Re: [PATCH] soc/tegra: pmc: Fix "scheduling while atomic"

Dmitry Osipenko
On 26.05.2016 11:42, Jon Hunter wrote:

>
> On 25/05/16 19:51, Dmitry Osipenko wrote:
>> On 25.05.2016 18:09, Jon Hunter wrote:
>
> ...
>
>>> If you are able to reproduce this on v3.18, then it would be good if you
>>> could trace the CCF calls around this WARNING to see what is causing the
>>> contention.
>>
>> I managed to reproduce it with some CCF "tracing".
>> Full kmsg log is here: https://bpaste.net/show/d8ab7b7534b7
>>
>> Looks like CPU freq governor thread yields during clk_set_rate() and
>> then CPU idle kicks in, taking the same mutex.
>
> On the surface that sounds odd to me, but without understanding the
> details, I guess I don't know if this is a valid thing to be doing or
> even how that actually works!
>

The reason of that happening should be that I'm using clk PRE/POST rate change
notifiers in my DVFS driver that takes other mutexes and they could be locked,
causing schedule. I haven't mentioned it before, sorry.

 From drivers/clk/clk.c:

static struct task_struct *prepare_owner;

...

/***           locking             ***/
static void clk_prepare_lock(void)
{
        if (!mutex_trylock(&prepare_lock)) {
                if (prepare_owner == current) {
                        prepare_refcnt++;
                        return;
                }
                mutex_lock(&prepare_lock);
        }

You can see that it would lock the mutex if prepare_owner != current, in my case
it's idle thread != interactive gov. thread.

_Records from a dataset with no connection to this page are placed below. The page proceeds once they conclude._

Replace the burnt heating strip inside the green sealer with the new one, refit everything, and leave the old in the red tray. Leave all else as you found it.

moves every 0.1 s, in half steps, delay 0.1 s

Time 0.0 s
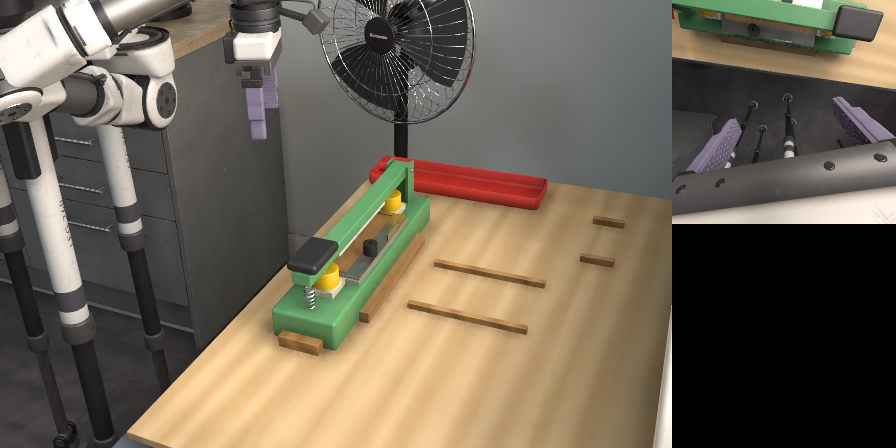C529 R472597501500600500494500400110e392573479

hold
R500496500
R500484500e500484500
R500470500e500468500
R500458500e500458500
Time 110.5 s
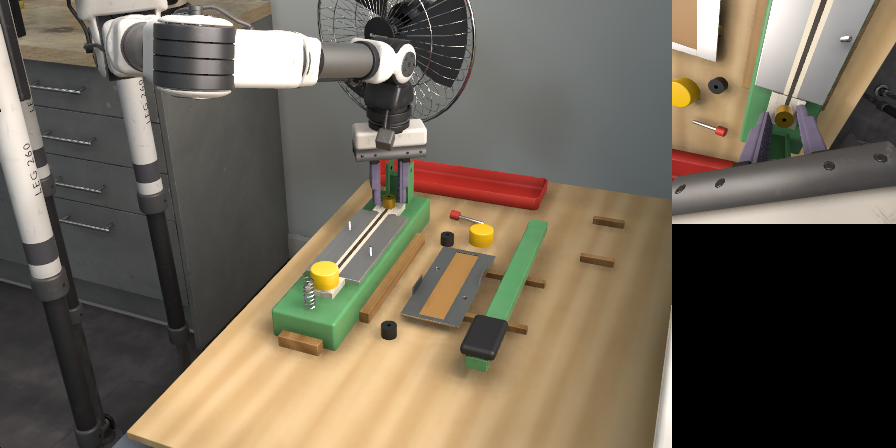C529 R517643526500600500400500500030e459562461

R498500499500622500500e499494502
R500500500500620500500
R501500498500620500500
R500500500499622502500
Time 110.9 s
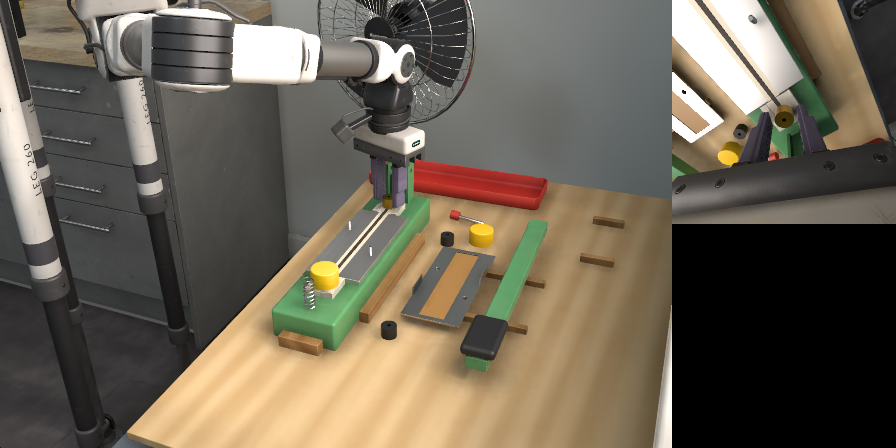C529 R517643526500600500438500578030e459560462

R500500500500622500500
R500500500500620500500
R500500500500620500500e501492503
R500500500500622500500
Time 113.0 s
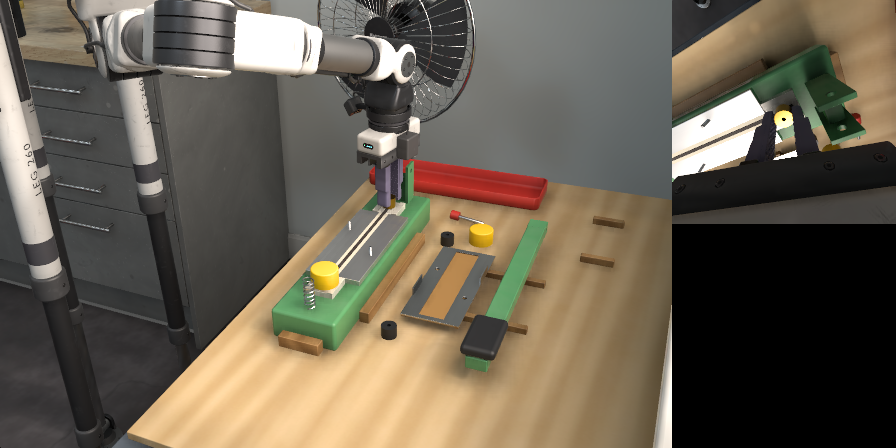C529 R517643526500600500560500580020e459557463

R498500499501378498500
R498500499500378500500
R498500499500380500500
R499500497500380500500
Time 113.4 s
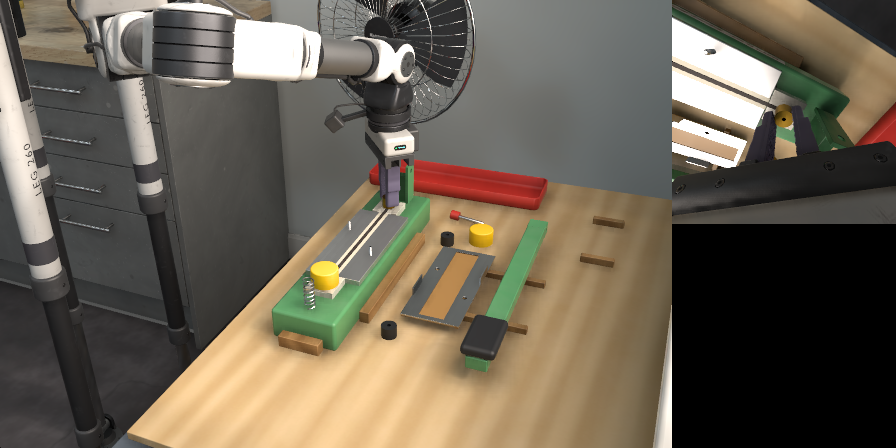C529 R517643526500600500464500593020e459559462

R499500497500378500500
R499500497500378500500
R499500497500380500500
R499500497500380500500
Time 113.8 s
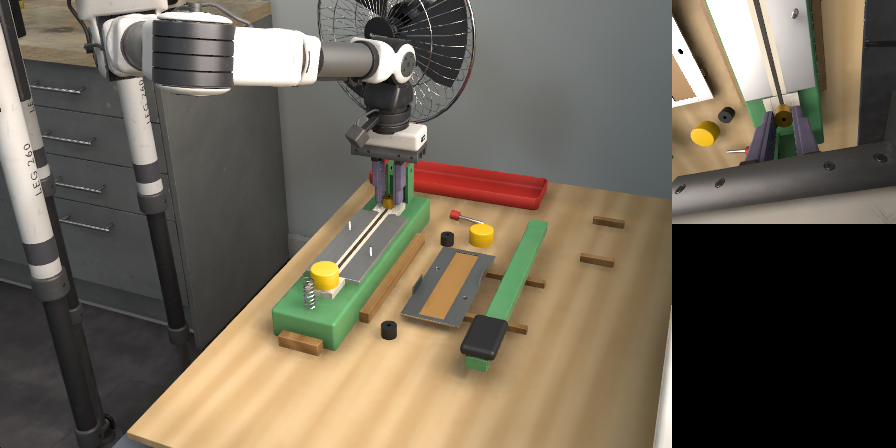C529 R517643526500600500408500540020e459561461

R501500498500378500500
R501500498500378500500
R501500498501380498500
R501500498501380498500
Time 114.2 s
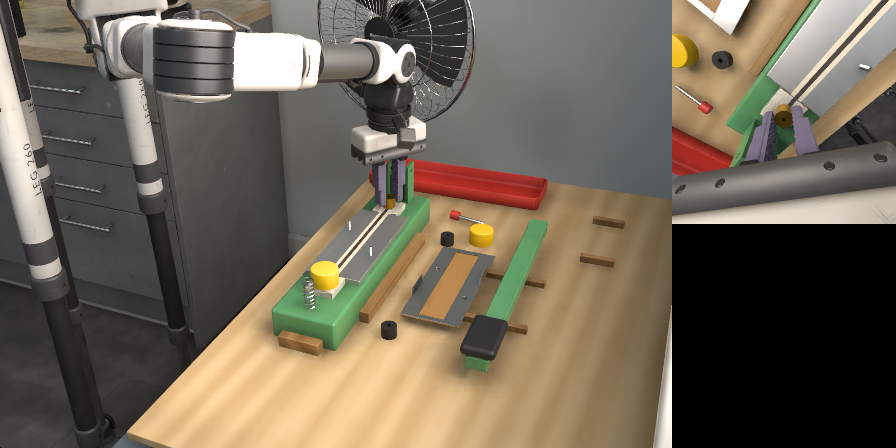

>> However, cpufreq_interactive governor is android specific governor and
>> isn't in upstream kernel yet. Quick googling shows that recent
>> "upstreaming" patch uses same cpufreq_interactive_speedchange_task:
>> https://lkml.org/lkml/2016/5/20/41
>
> Do you know if this version they are upstreaming could also yield during
> the clk_set_rate()?
>

I think it should be assumed that any clk_set_rate() potentially could. Please
correct me if I'm wrong.

>> I'm not aware of other possibility to reproduce this issue, it needs
>> some CCF interaction from a separate task. So the current upstream
>> kernel shouldn't be affected, I guess.
>
> What still does not make sense to me is why any frequency changes have
> not completed before we attempt to enter the LP2 state?
>

Why not? I don't see any CPUIDLE <-> CPUFREQ interlocking. Do you think it could
be harmful somehow?

> OK, well may be we will hold off on this change for the moment.

--
Dmitry
Reply | Threaded
Open this post in threaded view
|  
Report Content as Inappropriate

Re: [PATCH] soc/tegra: pmc: Fix "scheduling while atomic"

Jon Hunter-3

On 26/05/16 12:42, Dmitry Osipenko wrote:

> On 26.05.2016 11:42, Jon Hunter wrote:
>>
>> On 25/05/16 19:51, Dmitry Osipenko wrote:
>>> On 25.05.2016 18:09, Jon Hunter wrote:
>>
>> ...
>>
>>>> If you are able to reproduce this on v3.18, then it would be good if
>>>> you
>>>> could trace the CCF calls around this WARNING to see what is causing
>>>> the
>>>> contention.
>>>
>>> I managed to reproduce it with some CCF "tracing".
>>> Full kmsg log is here: https://bpaste.net/show/d8ab7b7534b7
>>>
>>> Looks like CPU freq governor thread yields during clk_set_rate() and
>>> then CPU idle kicks in, taking the same mutex.
>>
>> On the surface that sounds odd to me, but without understanding the
>> details, I guess I don't know if this is a valid thing to be doing or
>> even how that actually works!
>>
>
> The reason of that happening should be that I'm using clk PRE/POST rate
> change notifiers in my DVFS driver that takes other mutexes and they
> could be locked, causing schedule. I haven't mentioned it before, sorry.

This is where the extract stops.